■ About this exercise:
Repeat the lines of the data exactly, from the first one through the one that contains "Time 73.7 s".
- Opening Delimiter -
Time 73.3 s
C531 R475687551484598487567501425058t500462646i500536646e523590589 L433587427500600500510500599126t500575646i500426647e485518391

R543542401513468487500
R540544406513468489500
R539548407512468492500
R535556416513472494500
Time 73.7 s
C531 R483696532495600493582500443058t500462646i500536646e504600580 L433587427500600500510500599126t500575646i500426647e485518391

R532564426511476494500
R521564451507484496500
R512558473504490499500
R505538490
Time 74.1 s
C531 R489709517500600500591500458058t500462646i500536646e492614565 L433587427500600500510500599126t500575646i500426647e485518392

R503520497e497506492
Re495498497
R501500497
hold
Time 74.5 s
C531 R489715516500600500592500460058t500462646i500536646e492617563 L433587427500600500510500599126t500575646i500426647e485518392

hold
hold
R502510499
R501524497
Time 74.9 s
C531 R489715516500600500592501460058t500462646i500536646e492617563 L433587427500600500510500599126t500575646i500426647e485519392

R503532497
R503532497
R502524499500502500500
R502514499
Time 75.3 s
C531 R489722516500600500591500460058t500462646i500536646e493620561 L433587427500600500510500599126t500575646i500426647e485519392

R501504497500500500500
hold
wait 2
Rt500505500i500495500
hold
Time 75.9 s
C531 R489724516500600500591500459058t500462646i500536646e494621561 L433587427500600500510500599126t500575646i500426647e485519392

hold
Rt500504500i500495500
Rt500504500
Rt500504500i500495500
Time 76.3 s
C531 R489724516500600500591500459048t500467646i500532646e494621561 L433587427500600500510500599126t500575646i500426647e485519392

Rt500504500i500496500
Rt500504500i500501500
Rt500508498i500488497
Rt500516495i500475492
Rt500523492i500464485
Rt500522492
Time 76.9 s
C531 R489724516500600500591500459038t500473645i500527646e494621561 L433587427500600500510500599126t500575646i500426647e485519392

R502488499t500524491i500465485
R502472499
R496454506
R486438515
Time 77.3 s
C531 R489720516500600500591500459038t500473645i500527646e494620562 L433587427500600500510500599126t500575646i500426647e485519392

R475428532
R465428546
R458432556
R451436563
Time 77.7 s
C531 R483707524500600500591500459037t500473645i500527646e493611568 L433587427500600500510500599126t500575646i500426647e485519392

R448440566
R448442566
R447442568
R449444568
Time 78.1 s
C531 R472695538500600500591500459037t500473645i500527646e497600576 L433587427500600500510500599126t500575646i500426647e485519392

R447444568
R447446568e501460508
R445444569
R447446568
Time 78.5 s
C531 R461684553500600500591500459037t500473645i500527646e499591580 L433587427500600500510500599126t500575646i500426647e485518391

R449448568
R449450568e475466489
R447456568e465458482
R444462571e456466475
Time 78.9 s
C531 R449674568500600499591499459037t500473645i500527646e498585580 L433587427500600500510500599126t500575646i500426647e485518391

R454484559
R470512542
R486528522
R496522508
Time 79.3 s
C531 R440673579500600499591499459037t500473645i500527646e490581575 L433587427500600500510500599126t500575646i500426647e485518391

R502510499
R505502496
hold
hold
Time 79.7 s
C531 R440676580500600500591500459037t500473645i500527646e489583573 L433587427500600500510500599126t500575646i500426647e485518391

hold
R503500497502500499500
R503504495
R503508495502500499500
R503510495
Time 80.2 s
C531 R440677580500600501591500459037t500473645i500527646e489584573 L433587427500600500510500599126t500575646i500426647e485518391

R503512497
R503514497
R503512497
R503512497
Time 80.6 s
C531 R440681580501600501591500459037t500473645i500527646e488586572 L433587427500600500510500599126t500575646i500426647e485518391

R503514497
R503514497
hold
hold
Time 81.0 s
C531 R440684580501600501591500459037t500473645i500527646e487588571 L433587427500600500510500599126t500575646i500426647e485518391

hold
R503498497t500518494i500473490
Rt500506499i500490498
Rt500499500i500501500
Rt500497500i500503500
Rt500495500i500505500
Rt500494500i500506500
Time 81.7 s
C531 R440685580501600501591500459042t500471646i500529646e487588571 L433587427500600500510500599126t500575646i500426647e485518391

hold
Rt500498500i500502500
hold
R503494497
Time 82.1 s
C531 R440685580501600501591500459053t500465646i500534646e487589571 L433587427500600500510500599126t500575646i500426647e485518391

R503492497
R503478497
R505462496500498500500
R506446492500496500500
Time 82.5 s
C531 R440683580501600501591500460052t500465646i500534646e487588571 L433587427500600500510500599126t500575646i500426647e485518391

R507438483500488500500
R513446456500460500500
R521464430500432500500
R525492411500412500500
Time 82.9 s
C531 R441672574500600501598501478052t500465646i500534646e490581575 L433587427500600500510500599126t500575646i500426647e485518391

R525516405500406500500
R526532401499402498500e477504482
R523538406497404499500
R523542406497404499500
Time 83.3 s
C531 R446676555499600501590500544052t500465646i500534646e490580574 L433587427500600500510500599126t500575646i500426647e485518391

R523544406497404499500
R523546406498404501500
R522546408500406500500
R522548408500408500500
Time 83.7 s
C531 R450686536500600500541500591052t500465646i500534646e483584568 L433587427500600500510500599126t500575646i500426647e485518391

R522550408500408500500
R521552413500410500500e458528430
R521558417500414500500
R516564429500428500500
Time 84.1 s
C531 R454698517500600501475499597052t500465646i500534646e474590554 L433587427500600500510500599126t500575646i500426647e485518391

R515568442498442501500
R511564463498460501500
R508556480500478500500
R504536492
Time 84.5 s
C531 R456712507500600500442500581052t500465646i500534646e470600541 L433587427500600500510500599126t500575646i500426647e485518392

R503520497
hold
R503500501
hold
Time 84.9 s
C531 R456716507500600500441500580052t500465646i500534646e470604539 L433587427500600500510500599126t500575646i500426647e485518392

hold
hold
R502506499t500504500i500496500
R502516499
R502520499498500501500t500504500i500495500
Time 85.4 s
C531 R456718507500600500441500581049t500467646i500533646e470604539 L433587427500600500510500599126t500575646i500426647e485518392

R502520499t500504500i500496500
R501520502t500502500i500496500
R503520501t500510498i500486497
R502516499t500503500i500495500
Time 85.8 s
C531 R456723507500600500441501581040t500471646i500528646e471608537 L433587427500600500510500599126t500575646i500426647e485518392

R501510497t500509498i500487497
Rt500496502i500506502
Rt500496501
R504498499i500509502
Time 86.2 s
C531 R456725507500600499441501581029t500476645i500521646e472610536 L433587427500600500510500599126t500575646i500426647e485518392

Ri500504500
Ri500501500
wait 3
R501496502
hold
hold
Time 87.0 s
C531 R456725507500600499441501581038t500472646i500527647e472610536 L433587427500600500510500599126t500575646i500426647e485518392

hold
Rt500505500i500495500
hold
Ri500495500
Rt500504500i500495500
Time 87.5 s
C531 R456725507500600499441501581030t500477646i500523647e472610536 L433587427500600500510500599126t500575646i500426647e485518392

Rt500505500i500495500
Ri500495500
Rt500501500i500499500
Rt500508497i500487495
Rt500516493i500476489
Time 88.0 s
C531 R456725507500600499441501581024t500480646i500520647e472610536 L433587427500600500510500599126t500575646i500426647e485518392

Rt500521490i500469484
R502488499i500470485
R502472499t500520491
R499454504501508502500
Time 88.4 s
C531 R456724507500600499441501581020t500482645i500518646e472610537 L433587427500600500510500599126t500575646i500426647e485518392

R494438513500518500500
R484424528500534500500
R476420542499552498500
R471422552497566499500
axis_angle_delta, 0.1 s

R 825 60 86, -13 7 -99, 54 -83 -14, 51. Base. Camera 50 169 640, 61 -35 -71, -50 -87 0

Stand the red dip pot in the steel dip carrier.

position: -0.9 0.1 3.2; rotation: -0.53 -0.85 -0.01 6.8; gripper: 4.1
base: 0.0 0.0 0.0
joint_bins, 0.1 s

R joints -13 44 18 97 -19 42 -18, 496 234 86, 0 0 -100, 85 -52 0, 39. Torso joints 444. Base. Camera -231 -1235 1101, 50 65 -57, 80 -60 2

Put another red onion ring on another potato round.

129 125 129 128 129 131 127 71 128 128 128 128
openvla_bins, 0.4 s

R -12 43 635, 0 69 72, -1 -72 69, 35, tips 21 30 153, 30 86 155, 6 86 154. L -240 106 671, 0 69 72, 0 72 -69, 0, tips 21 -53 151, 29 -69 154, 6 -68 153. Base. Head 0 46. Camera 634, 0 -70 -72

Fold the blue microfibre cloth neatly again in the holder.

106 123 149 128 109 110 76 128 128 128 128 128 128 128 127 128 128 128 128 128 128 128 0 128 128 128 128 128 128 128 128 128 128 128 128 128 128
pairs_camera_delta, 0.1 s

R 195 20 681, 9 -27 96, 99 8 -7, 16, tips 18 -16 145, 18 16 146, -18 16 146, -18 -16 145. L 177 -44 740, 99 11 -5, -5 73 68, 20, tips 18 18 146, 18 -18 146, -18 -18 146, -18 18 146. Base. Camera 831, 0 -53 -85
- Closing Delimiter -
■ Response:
Time 73.3 s
C531 R475687551484598487567501425058t500462646i500536646e523590589 L433587427500600500510500599126t500575646i500426647e485518391

R543542401513468487500
R540544406513468489500
R539548407512468492500
R535556416513472494500
Time 73.7 s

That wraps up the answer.